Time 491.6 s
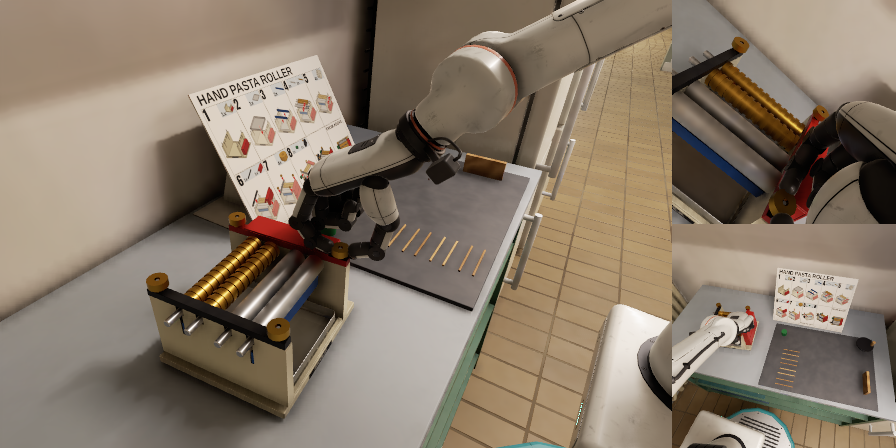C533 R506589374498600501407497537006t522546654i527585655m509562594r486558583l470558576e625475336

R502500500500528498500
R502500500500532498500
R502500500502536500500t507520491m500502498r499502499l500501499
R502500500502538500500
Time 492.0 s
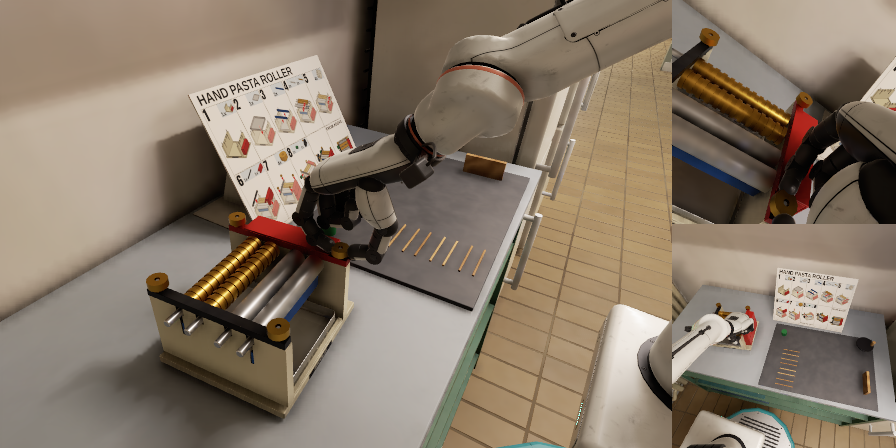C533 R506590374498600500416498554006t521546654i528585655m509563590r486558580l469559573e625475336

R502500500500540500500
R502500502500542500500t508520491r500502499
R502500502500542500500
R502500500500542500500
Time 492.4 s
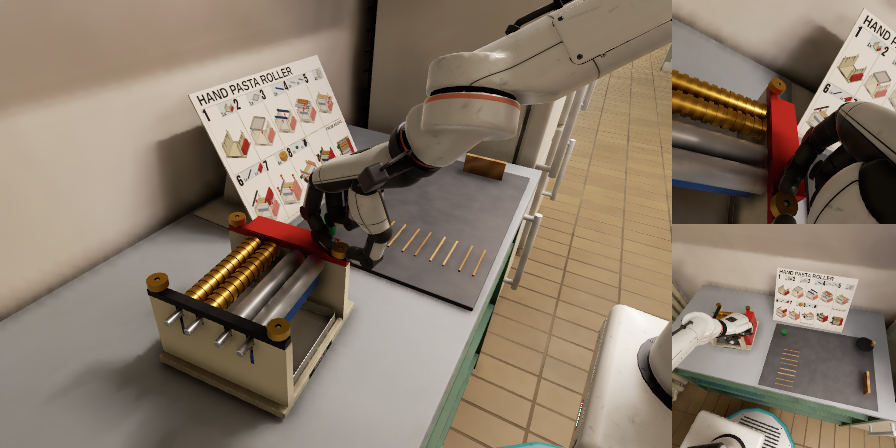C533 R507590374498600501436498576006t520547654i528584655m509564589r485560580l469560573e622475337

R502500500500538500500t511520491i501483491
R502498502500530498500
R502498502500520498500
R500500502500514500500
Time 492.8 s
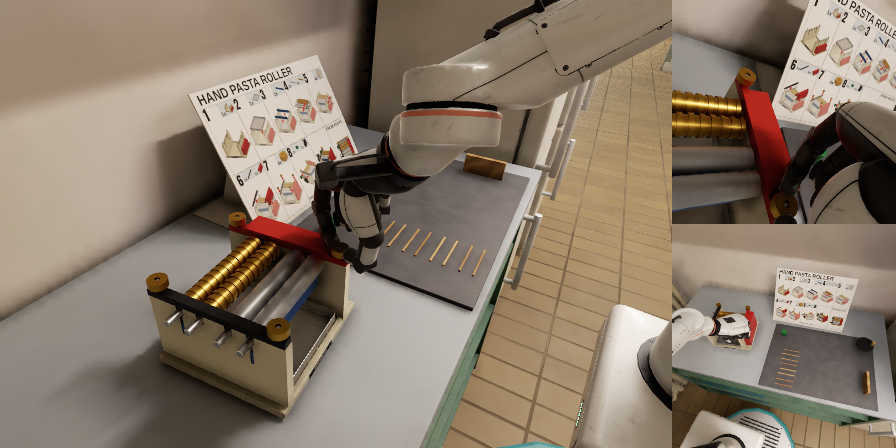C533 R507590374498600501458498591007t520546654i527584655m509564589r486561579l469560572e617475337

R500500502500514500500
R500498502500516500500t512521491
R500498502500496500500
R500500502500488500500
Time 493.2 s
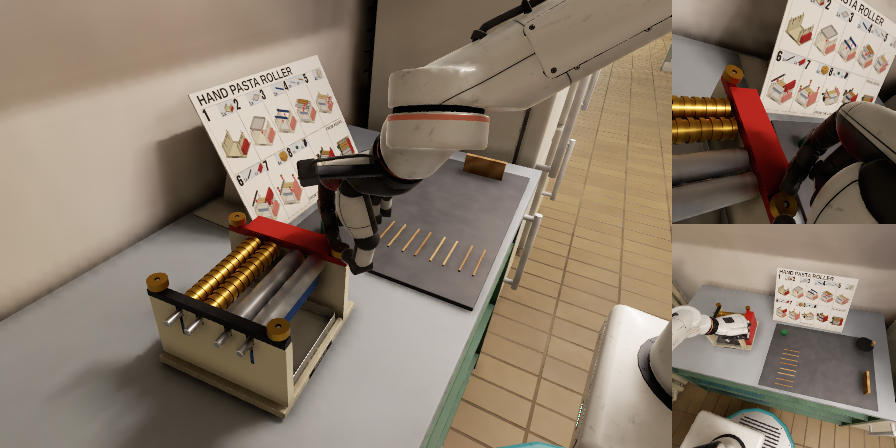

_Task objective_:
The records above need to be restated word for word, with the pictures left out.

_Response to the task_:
Time 491.6 s
C533 R506589374498600501407497537006t522546654i527585655m509562594r486558583l470558576e625475336

R502500500500528498500
R502500500500532498500
R502500500502536500500t507520491m500502498r499502499l500501499
R502500500502538500500
Time 492.0 s
C533 R506590374498600500416498554006t521546654i528585655m509563590r486558580l469559573e625475336

R502500500500540500500
R502500502500542500500t508520491r500502499
R502500502500542500500
R502500500500542500500
Time 492.4 s
C533 R507590374498600501436498576006t520547654i528584655m509564589r485560580l469560573e622475337

R502500500500538500500t511520491i501483491
R502498502500530498500
R502498502500520498500
R500500502500514500500
Time 492.8 s
C533 R507590374498600501458498591007t520546654i527584655m509564589r486561579l469560572e617475337

R500500502500514500500
R500498502500516500500t512521491
R500498502500496500500
R500500502500488500500
Time 493.2 s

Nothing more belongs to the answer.